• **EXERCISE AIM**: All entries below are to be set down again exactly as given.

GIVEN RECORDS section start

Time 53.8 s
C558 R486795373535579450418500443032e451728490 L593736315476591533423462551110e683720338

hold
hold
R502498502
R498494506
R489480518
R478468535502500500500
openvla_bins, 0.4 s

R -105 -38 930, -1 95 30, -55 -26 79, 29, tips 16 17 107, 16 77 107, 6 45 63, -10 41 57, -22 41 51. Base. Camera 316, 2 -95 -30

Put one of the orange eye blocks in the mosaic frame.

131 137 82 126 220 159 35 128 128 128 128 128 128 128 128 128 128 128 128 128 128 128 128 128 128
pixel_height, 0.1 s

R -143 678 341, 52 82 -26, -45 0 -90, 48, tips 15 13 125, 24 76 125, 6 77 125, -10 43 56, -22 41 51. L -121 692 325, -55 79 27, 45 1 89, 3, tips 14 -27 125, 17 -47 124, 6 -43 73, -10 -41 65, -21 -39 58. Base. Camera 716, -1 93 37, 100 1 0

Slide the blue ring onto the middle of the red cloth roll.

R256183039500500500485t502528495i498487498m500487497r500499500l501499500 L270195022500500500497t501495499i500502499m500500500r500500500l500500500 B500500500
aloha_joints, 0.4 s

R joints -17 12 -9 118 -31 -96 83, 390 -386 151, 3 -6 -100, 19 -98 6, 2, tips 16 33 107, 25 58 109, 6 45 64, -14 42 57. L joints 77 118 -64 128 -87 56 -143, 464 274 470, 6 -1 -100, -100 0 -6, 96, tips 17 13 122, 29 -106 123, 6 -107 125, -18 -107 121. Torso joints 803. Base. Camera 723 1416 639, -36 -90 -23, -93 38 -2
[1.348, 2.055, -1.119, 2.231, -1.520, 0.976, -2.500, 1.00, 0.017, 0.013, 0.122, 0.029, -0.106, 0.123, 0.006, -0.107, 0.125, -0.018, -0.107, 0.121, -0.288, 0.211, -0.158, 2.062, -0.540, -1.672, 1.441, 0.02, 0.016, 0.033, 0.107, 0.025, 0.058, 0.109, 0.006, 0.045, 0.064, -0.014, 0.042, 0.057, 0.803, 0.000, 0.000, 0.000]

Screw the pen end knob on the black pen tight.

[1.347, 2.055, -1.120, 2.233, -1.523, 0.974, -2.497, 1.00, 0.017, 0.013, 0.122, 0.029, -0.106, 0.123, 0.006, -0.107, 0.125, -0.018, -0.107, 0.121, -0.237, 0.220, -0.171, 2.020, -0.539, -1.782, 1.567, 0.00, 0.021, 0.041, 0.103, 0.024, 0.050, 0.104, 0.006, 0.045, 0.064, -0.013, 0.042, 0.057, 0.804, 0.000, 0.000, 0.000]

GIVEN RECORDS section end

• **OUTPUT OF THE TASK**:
Time 53.8 s
C558 R486795373535579450418500443032e451728490 L593736315476591533423462551110e683720338

hold
hold
R502498502
R498494506
R489480518
R478468535502500500500
openvla_bins, 0.4 s

R -105 -38 930, -1 95 30, -55 -26 79, 29, tips 16 17 107, 16 77 107, 6 45 63, -10 41 57, -22 41 51. Base. Camera 316, 2 -95 -30

Put one of the orange eye blocks in the mosaic frame.

131 137 82 126 220 159 35 128 128 128 128 128 128 128 128 128 128 128 128 128 128 128 128 128 128
pixel_height, 0.1 s

R -143 678 341, 52 82 -26, -45 0 -90, 48, tips 15 13 125, 24 76 125, 6 77 125, -10 43 56, -22 41 51. L -121 692 325, -55 79 27, 45 1 89, 3, tips 14 -27 125, 17 -47 124, 6 -43 73, -10 -41 65, -21 -39 58. Base. Camera 716, -1 93 37, 100 1 0

Slide the blue ring onto the middle of the red cloth roll.

R256183039500500500485t502528495i498487498m500487497r500499500l501499500 L270195022500500500497t501495499i500502499m500500500r500500500l500500500 B500500500
aloha_joints, 0.4 s

R joints -17 12 -9 118 -31 -96 83, 390 -386 151, 3 -6 -100, 19 -98 6, 2, tips 16 33 107, 25 58 109, 6 45 64, -14 42 57. L joints 77 118 -64 128 -87 56 -143, 464 274 470, 6 -1 -100, -100 0 -6, 96, tips 17 13 122, 29 -106 123, 6 -107 125, -18 -107 121. Torso joints 803. Base. Camera 723 1416 639, -36 -90 -23, -93 38 -2
[1.348, 2.055, -1.119, 2.231, -1.520, 0.976, -2.500, 1.00, 0.017, 0.013, 0.122, 0.029, -0.106, 0.123, 0.006, -0.107, 0.125, -0.018, -0.107, 0.121, -0.288, 0.211, -0.158, 2.062, -0.540, -1.672, 1.441, 0.02, 0.016, 0.033, 0.107, 0.025, 0.058, 0.109, 0.006, 0.045, 0.064, -0.014, 0.042, 0.057, 0.803, 0.000, 0.000, 0.000]

Screw the pen end knob on the black pen tight.

[1.347, 2.055, -1.120, 2.233, -1.523, 0.974, -2.497, 1.00, 0.017, 0.013, 0.122, 0.029, -0.106, 0.123, 0.006, -0.107, 0.125, -0.018, -0.107, 0.121, -0.237, 0.220, -0.171, 2.020, -0.539, -1.782, 1.567, 0.00, 0.021, 0.041, 0.103, 0.024, 0.050, 0.104, 0.006, 0.045, 0.064, -0.013, 0.042, 0.057, 0.804, 0.000, 0.000, 0.000]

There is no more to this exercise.